From bartering to bulk-buying and bargain-hunting, people face a complicated task to get the most out of their pesos.

"It's become difficult to do all your shopping in the same place," says Augustina Saravia in front of the stalls at the weekly market in Nueva Pompeya, a Buenos Aires barrio of families on low to lower-middle incomes.

"You walk all day to try to find the best prices.

"Here tomatoes cost 50 pesos per kilogramme, at the greengrocer they cost 30," added Saravia, before heading off to the supermarket to check the prices there.
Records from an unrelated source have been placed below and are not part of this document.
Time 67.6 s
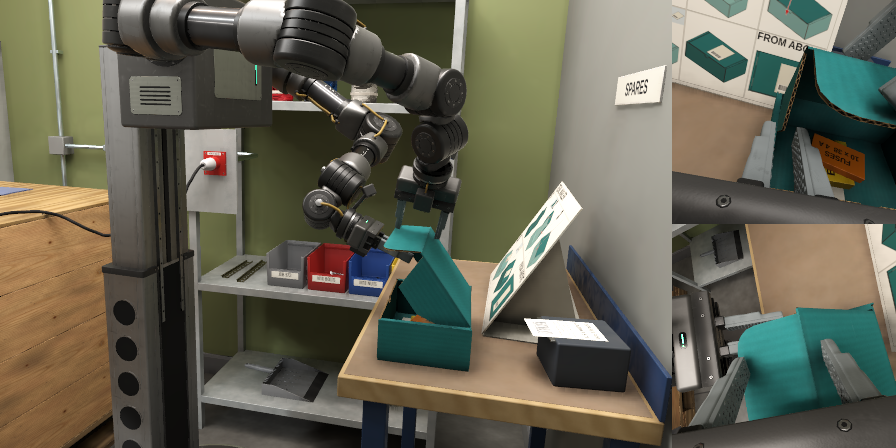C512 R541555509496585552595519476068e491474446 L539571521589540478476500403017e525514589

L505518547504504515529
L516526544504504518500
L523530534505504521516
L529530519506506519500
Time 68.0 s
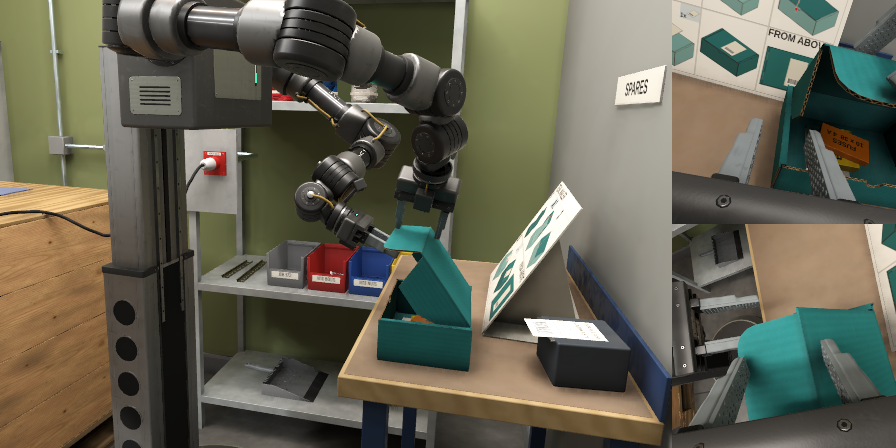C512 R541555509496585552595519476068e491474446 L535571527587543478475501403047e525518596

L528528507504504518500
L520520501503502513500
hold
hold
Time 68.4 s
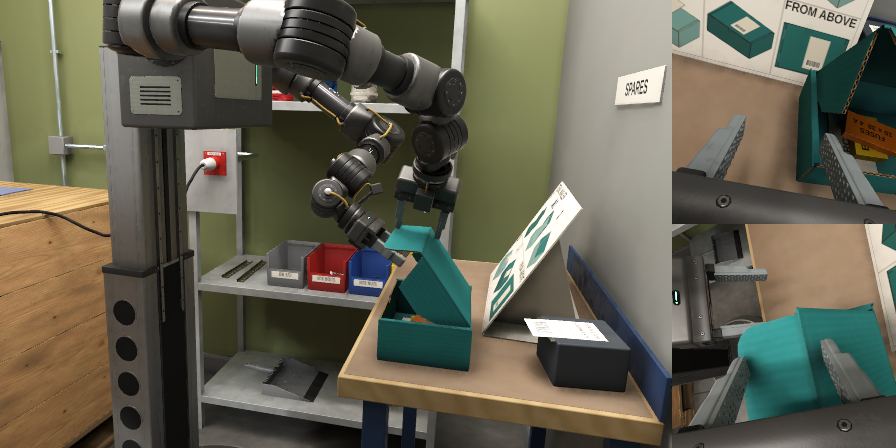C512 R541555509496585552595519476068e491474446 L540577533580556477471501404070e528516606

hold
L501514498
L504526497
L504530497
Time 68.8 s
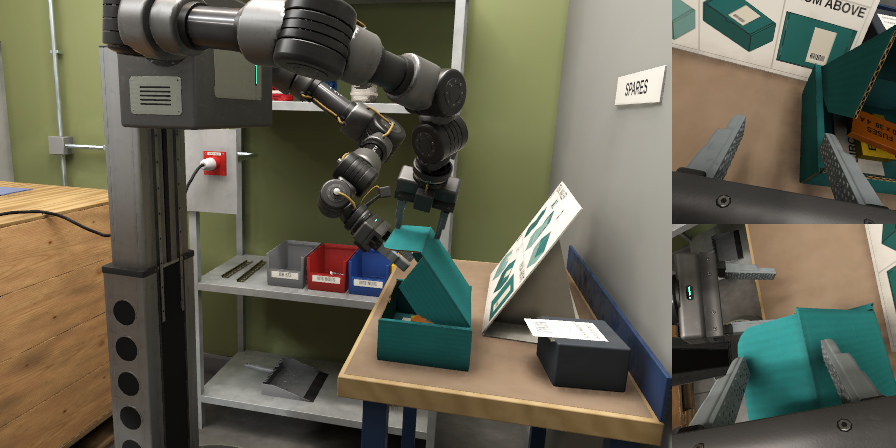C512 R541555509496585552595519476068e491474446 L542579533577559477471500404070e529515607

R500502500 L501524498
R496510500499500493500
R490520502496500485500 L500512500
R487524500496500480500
Most customers in the street market spent their time similarly, checking prices, moving on elsewhere to compare, and sometimes returning to where they started before finally making a purchase.

According to the INDEC national statistics bureau, inflation over the first eight months of 2018 was 24.3 percent, while it is expected to reach 30 percent by the end of September.

Oil has increased in price by 40 percent, eggs by 56 percent but flour has more than doubled in price (115 percent).

'Prices have gone up'

One method of keeping down the shopping bills is bulk-buying, something that is increasingly on offer in Argentina, although it is not always convenient.

Mother of four Vanessa Ledesma, who is training to be a nurse, traveled 40 minutes by bus south of Buenos Aires to reach a wholesaler – but it was worth it.

"For the price of a kilogramme of rice bought every day in my barrio, here I can buy two family packets that last the whole month," she said.

She comes once a week in search of the best prices.

This time, though, her shopping cart contains only four or five different products.

"I didn't buy much because the prices have gone up," she said.

During August alone, the price of tomatoes increased by 10 percent, chicken eight percent, potatoes seven: the list goes on.

It has all come about because of a crash in the value of the peso, which dropped 20 percent in just two days in August and is down around 50 percent since the start of the year.

The peso is affected by a crisis of confidence, with investors preferring to exchange their unstable pesos for the greater assurances the dollar offers.

But you can only exchange your savings if you have some.

"They all want dollars but they don't realise that those who carry the can are the poor who don't have dollars," said Ledesma.

Sugar for clothes

In an open space behind the Monte Grande train station some 40 kilometres from the capital in Buenos Aires Province, 28-year-old Tamara has gone to take part in a barter exchange.

An unemployed mother of a young girl, Tamara has brought some packets of sugar she bought in bulk a few months ago.

"This is how I get by, I haven't been to a supermarket in two months," she said after exchanging some sugar for pasta, tomatoes and clothes.

"I buy everything at the barter exchange, I go three times a week."

Barter exchanges first sprang up during the much worse 2001 economic crisis in Argentina and since then they never went away.

This year's problems have given them added impetus, aided by social media.

"We use Facebook to organise ourselves and allow members to receive requests and arrange concrete exchanges ... because some people travel an hour," said Miriam Silva, a Facebook group administrator who arranges a barter exchange at Monte Grande every Friday.

Once at the exchange, buyers – mostly women – are identified by numbered bibs or signs.

"We don't know each other, but we help each other," says Liliana Trobiano, 46, an auxiliary nurse brining up two children alone.

When it comes to medicines, the group has decided to set up a donation system rather than an exchange.

"We're also a solidarity network," says Silva.